Lawrence told the Tri-City Herald in May that public officials should not pick and choose the rules and regulations they follow.
“I worked for the government for 25 years. I worked for Republicans and Democrats,” Lawrence said. “I believe it’s very important for anyone in public service to follow the law and rules for the position they’re in.”
Mike Lawrence ‘a gentleman’
Lawrence’s friends and colleagues were remembering him this week not just for professional achievements and leadership on Tri-Cities issues, but as a person who was widely admired and liked.
“He was just one heckuva great guy to be around,” Briggs said. “His word was his bond, his friends were abundant — and his smile was rarely absent from his face.”
Given Lawrence’s leadership at Hanford, PNNL and in the community, including at TRIDEC, he will be remembered “as one of the most impactful people in the Tri-Cities’ history,” said David Reeploeg, TRIDEC vice president for federal programs.
“Most importantly, Mike was a great person who cared deeply about our community, and who will be dearly missed,” Reeploeg said.
Virden, who worked for Lawrence when Lawrence was associate laboratory director at PNNL, called Lawrence “an incredible leader, manager, creator and mentor. Mike was always positive, sincere and authentic. He cared about the people in our community. I will miss his wonderful sense of humor that would always put a room at ease.”
Mike Kluse, the director of PNNL until his retirement in 2015, said Lawrence was always a gentleman.
“Everything he touched he made a positive, significant difference,” Kluse said.
Hanford, PNNL, State Department career
Among Lawrence’s jobs after serving as DOE’s Hanford manager from 1984 to 1990, was as the nuclear policy counselor from the U.S. State Department in Vienna, Austria, from 1991 to 1995.
He returned to the Tri-Cities to serve as executive vice president for British Nuclear Fuels Inc., with responsibility for its activities at Hanford related to early plans for the vitrification plant.
He was named business leader of international nuclear programs at Pacific Northwest National Laboratory in Richland in 2000 and then associate laboratory director for energy and information services.
The lab said in an an announcement when Lawrence joined PNNL that he brought expertise gained assisting the International Atomic Energy Agency in creating and implementing international nuclear policy for nonproliferation and safety and serving as the U.S. expert for an international study on nuclear waste storage and transport.
Among his work at PNNL was responsibility for the team helping to build a new confinement structure that was was placed over the Chernobyl Nuclear Power Plant in Ukraine after an explosion and fire demolished the reactor building and spread radiation.

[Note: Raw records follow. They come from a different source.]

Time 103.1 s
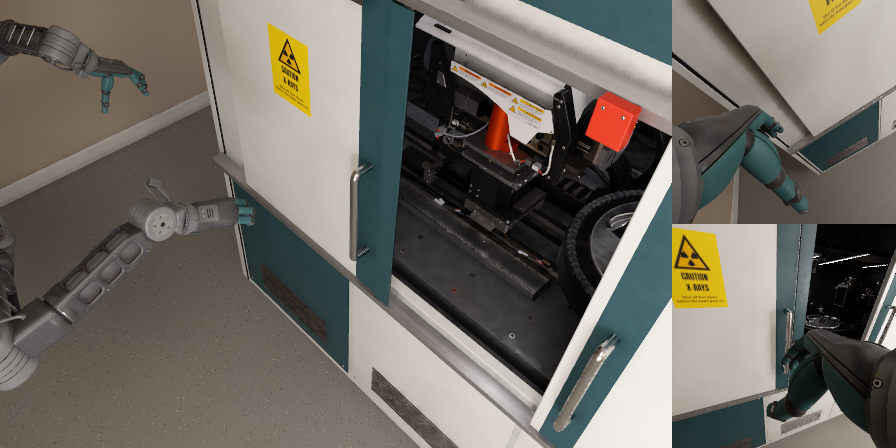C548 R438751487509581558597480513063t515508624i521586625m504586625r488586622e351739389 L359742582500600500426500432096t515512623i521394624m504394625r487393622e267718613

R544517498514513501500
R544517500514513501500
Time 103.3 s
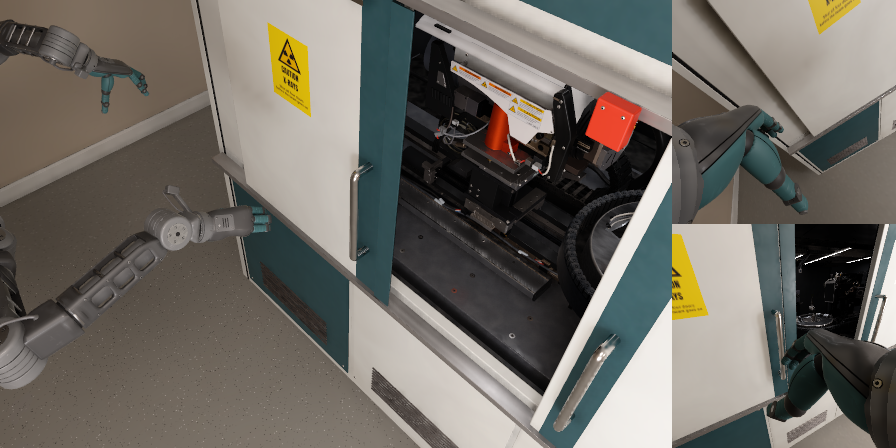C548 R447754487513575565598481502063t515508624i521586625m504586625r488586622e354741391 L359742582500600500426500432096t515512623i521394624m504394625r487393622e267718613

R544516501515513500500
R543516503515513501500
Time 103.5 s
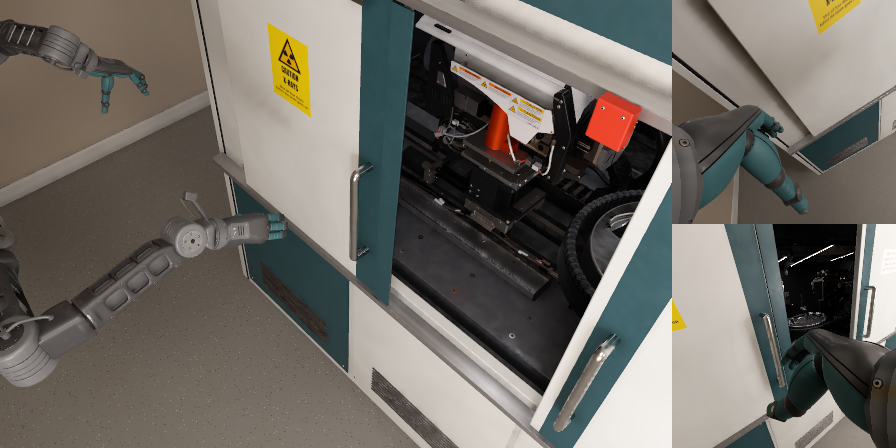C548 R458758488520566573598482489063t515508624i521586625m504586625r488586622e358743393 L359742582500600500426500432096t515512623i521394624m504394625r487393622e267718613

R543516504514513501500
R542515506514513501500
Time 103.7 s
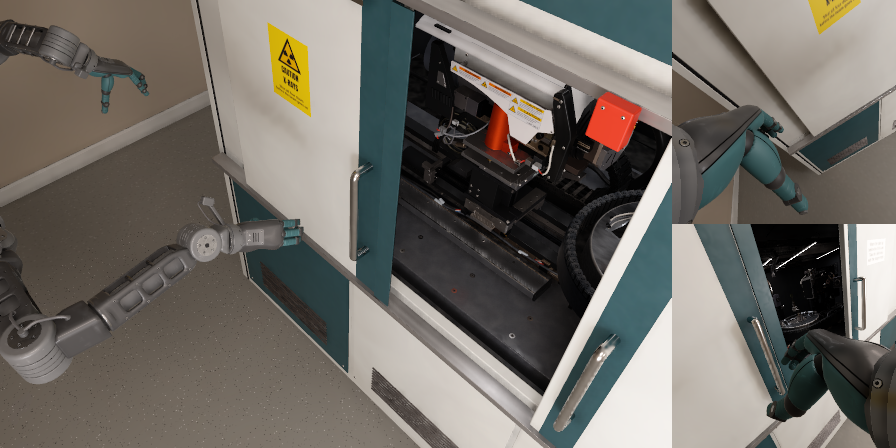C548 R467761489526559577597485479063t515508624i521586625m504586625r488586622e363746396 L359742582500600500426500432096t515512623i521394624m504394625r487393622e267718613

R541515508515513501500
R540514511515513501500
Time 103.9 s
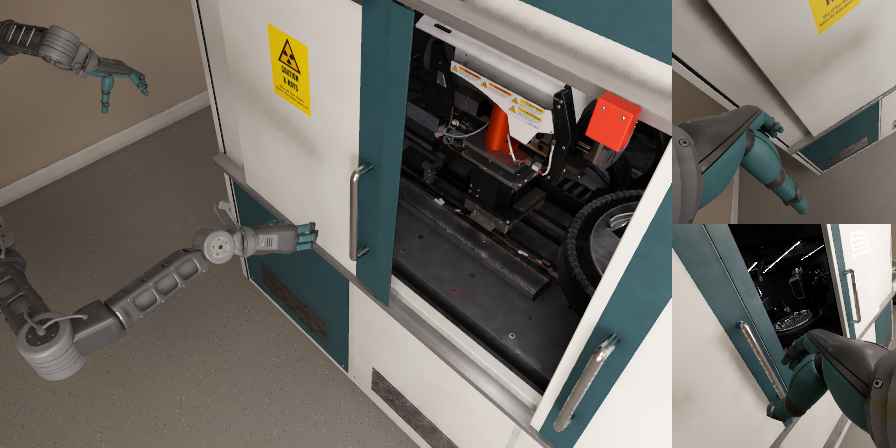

Lawrence later would oversee work to replace old PNNL buildings and laboratories on Hanford land with modern facilities on the Battelle campus in Richland. He also worked with Washington State University Tri-Cities on the Bioproducts, Sciences and Engineering Laboratory, or BSEL.
In 2009 he took a job as managing director of the United Kingdom National Nuclear Laboratory, after working on the Battelle bid to manage the project.

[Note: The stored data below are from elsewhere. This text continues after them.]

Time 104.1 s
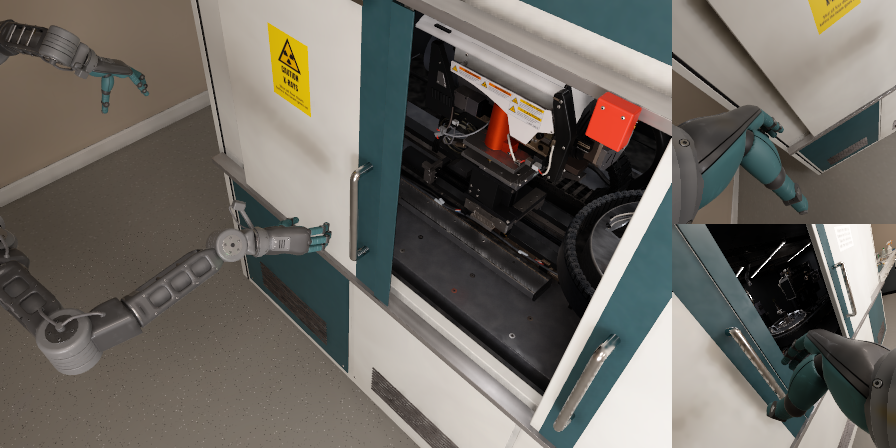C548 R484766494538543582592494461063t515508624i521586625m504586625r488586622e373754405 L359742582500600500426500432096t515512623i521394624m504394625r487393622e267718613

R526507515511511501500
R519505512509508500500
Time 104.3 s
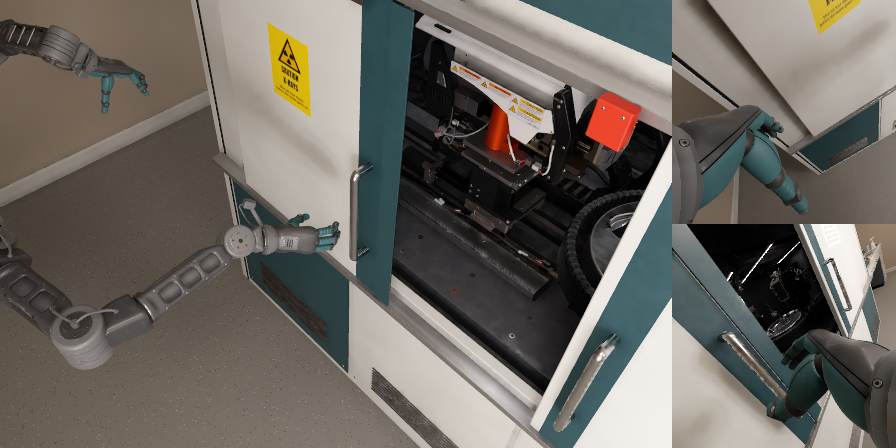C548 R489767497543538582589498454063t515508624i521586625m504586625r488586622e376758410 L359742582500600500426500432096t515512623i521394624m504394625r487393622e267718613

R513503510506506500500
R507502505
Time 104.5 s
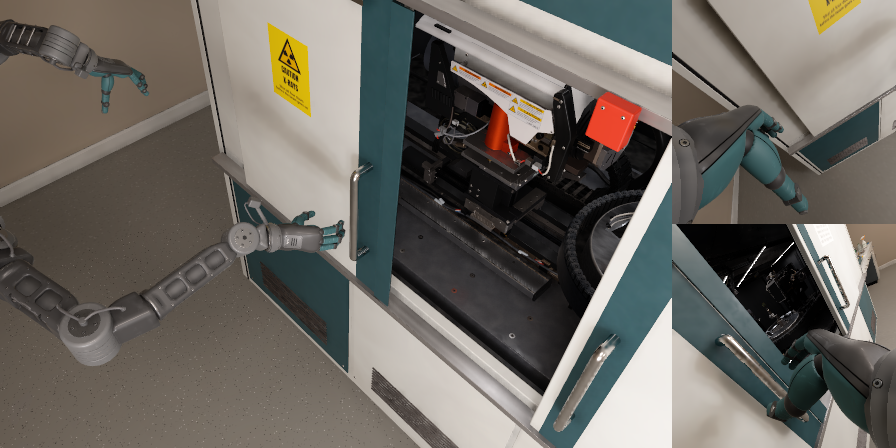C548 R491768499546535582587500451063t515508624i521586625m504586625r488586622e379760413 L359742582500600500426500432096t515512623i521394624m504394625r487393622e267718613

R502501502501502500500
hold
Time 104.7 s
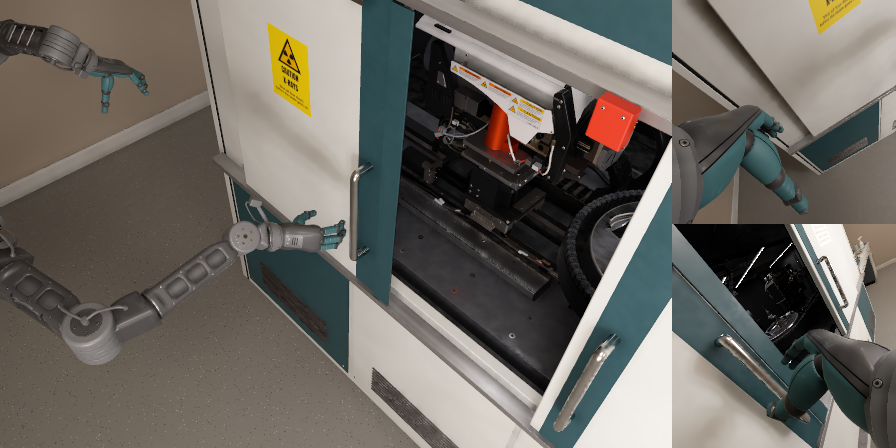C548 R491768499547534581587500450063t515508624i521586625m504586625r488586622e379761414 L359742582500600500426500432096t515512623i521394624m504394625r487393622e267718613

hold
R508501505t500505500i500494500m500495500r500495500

He retired at the end of 2010, returning to the Tri-Cities.
Tough cancer battle
He said then that he planned to spend time with his grandchildren, ride the weekly ski bus to Mission Ridge and write letters to the editor at the Herald. But he soon was working with TRIDEC on clean energy initiatives.

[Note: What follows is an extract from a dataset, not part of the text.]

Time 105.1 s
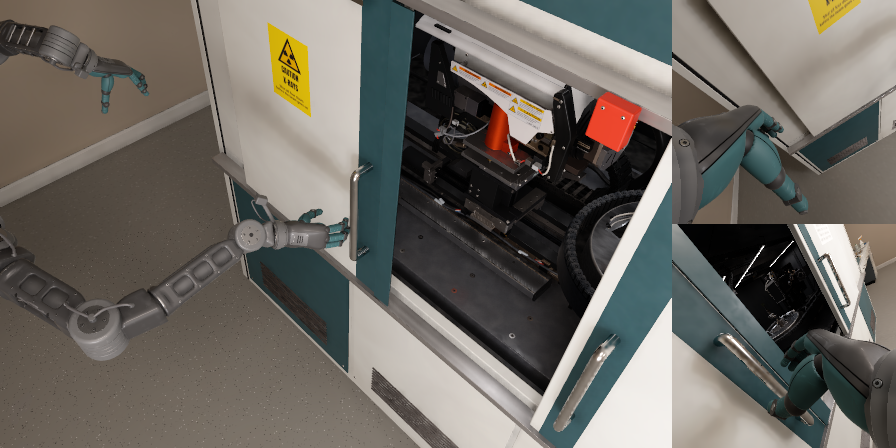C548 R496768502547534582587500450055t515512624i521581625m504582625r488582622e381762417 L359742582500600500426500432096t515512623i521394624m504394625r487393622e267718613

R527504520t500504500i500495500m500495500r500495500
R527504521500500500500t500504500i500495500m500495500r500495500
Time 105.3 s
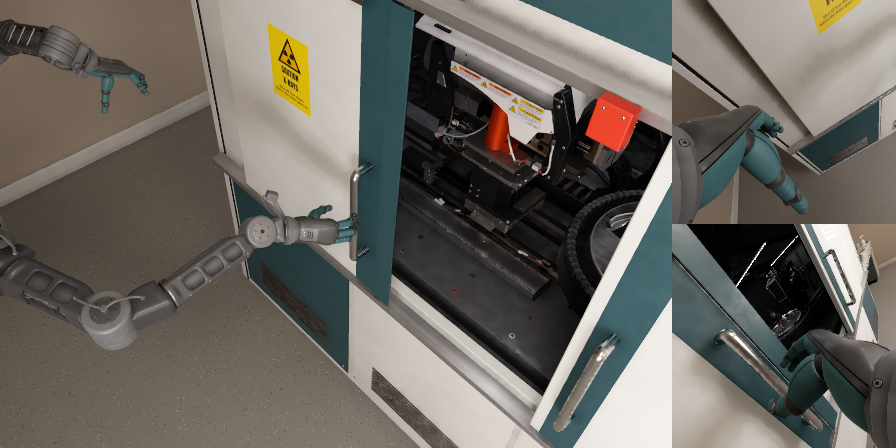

Lawrence enrolled in a clinical trial at Virginia Mason Medical Center in Seattle after he was diagnosed with cancer and split his time between a houseboat in Seattle and the Tri-Cities.
Even after he entered hospice care a month ago, he held out some hope that he would regain some strength and return to a treatment regiment.
“He fought a long tough battle, but his spirit remained high and positive throughout and his sense of humor never changed,” Kluse said. “He was an inspiration to all he met and he taught me many lessons.”
His family told friends that he died peacefully Saturday, surrounded with immediate family at his home. He is survived by his wife Cindy and their grown children Emily, Jeff and Matt.
A memorial service is planned at the Einan’s at Sunset event center in Richland at 1 p.m. Sunday, Dec. 18.